Do mesmo modo que o autor desse estudo – e todo coletivo de cientistas envolvidos nas questões das mudanças do clima – defendem a implementação imediata das medidas mais eficazes de mitigação das emissões de GEE – dada a periculosidade da procrastinação – cabe a ampla defesa da imediata adequação das medidas de controle existentes e das ações de prevenção e redução de emissões, que vem sendo sistematicamente adiadas desde o marco zero da gestão da qualidade do ar no País (Resolução Conama 03/1990 que estabeleceu os primeiros PQArs nacionais). Aliás, há um maior sentido de urgência dessas medidas de controle da poluição local, dadas as milhares de mortes excedentes e os severos problemas que já ocorrem em abundância nas áreas urbanas contaminadas.

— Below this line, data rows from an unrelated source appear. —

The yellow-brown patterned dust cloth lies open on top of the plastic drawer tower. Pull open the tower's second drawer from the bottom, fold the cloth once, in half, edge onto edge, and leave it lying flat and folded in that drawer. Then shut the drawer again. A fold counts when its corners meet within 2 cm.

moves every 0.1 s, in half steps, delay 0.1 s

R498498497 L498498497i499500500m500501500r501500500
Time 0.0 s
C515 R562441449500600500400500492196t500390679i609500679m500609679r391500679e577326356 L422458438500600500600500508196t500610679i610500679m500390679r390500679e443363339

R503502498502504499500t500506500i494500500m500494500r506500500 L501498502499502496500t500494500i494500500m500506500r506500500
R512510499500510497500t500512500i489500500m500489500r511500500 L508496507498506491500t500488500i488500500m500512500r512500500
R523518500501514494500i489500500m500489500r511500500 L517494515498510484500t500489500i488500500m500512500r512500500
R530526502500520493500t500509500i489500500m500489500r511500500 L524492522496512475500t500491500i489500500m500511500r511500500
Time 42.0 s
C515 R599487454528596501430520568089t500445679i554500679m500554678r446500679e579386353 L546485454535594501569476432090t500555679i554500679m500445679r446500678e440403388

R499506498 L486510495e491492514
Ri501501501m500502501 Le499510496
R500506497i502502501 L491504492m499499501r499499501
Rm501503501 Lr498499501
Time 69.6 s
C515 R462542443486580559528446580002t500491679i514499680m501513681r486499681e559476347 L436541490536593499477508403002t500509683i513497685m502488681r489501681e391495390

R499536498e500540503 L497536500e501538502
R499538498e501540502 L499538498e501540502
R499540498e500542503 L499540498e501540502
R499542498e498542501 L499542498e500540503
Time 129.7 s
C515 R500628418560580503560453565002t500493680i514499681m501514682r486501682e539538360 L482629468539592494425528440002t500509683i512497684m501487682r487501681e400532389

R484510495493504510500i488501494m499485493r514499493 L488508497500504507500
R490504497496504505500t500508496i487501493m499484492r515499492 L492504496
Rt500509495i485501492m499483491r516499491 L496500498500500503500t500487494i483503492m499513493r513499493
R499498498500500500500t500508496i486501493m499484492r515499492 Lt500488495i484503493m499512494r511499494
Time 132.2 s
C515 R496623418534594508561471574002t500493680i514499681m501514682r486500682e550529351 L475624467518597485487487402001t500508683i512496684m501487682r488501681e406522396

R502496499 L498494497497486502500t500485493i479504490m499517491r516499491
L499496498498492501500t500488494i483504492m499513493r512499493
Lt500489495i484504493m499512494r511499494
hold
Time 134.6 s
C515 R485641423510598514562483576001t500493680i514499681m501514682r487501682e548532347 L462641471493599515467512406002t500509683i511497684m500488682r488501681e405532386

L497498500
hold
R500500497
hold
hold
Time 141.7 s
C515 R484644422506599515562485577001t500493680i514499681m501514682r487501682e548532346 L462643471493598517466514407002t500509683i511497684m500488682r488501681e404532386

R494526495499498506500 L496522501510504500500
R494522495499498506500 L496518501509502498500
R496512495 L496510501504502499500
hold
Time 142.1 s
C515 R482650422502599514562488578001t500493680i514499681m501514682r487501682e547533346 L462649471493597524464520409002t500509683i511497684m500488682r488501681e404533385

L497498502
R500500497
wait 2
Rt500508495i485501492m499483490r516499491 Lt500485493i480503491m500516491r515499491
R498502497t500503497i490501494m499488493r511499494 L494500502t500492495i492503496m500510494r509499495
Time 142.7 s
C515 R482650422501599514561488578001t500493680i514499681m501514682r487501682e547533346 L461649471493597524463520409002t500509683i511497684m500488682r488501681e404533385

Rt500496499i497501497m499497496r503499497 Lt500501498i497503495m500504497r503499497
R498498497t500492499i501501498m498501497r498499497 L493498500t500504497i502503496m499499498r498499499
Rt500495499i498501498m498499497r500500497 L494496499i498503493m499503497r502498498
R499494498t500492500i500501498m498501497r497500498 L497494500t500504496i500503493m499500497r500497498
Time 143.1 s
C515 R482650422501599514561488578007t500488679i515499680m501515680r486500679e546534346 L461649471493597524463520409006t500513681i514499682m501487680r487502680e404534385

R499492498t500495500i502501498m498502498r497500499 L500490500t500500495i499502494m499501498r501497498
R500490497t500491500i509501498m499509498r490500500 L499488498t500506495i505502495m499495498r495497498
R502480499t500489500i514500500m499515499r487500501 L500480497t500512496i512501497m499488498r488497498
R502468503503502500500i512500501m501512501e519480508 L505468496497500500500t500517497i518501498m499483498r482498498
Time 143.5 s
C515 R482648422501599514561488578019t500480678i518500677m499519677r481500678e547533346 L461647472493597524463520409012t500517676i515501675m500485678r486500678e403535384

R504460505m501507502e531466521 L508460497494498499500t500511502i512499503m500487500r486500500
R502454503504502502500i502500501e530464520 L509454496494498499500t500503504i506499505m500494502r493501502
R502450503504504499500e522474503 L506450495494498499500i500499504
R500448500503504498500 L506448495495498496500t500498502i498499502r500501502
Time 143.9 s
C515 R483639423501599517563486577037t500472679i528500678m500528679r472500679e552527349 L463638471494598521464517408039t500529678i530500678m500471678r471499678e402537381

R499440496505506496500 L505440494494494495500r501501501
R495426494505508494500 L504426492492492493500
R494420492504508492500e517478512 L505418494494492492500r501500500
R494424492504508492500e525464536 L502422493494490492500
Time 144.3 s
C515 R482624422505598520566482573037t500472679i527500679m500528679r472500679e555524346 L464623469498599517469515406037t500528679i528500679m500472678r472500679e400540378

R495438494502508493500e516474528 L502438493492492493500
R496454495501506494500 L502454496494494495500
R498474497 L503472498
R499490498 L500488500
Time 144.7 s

No entanto, sem metas claras e prazos fixos para o não-atingimento do nível máximo seguro de temperatura média da Terra (portanto, sem a possibilidade de caracterização legal de eventuais violações), os governos nacionais ficariam (como infelizmente ambicionam) desencarregados e livres para implementar, ou não – sem nenhuma sanção possível e no prazo que bem entenderem de acordo com suas conveniências imediatas – as medidas de mitigação de GEE que evitariam o colapso climático global.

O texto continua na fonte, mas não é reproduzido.